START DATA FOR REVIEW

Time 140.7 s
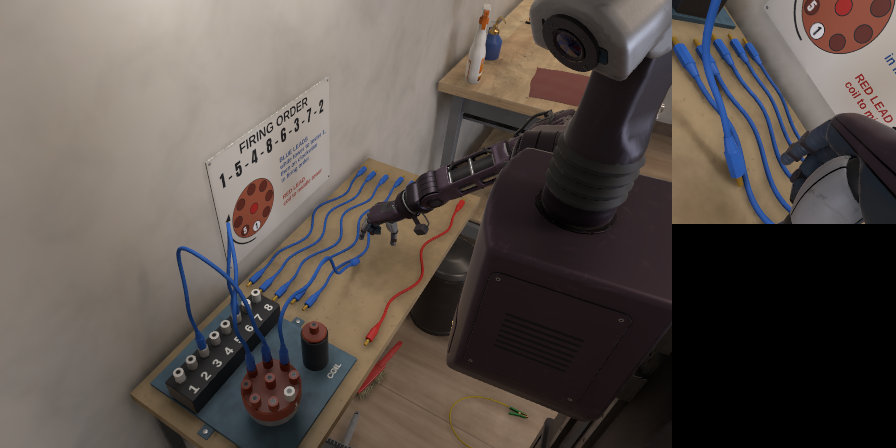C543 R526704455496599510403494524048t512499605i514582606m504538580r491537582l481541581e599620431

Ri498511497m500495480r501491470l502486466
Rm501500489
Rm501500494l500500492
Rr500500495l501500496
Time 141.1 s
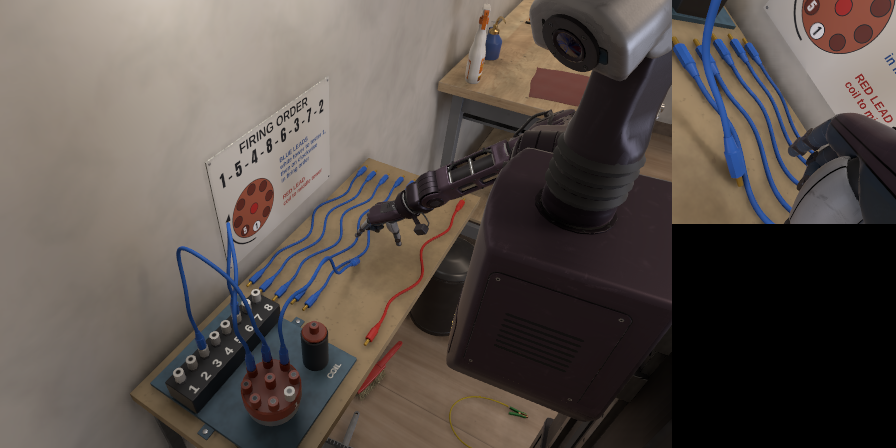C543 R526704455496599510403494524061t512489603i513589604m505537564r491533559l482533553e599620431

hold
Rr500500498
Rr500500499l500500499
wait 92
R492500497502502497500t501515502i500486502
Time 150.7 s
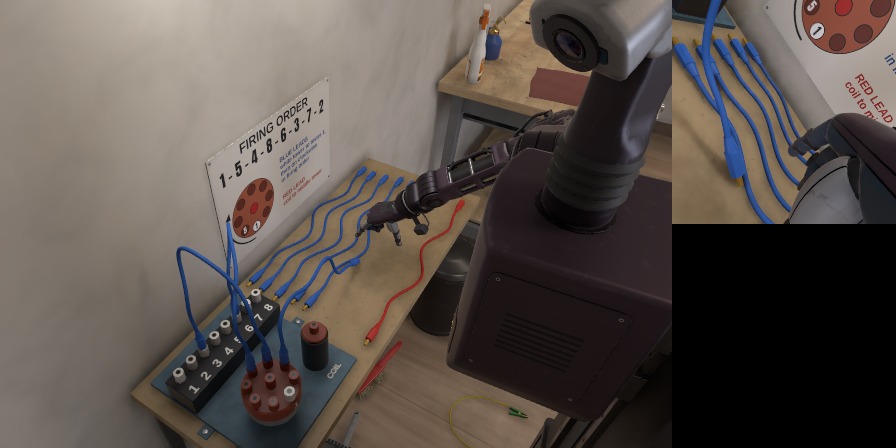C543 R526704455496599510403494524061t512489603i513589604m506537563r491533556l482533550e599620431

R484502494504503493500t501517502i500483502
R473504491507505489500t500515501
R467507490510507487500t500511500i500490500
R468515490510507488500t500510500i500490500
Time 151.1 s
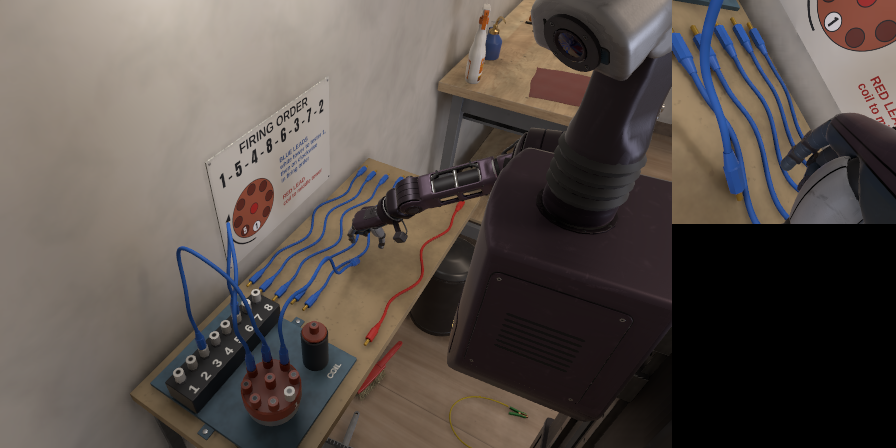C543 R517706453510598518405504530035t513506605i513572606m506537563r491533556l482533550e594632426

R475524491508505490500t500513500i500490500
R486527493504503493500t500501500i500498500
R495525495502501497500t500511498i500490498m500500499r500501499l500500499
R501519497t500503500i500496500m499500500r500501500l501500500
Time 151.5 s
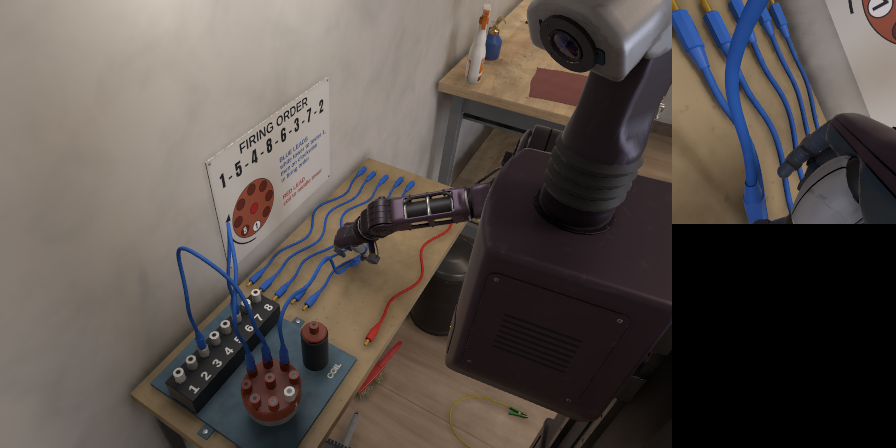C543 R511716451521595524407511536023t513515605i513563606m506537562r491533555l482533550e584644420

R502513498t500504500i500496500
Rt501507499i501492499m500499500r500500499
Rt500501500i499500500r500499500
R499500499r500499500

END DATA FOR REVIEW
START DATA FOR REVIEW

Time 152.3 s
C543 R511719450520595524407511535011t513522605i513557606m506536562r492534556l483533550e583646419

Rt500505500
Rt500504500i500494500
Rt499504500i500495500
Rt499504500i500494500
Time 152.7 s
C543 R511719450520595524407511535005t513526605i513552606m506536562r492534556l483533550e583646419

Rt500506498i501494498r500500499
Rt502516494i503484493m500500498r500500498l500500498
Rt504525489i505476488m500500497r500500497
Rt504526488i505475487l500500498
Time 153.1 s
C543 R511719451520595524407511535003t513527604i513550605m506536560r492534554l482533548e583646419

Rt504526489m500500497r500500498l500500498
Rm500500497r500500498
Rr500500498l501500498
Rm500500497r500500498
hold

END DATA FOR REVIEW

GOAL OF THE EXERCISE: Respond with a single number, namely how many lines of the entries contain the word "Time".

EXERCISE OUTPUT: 8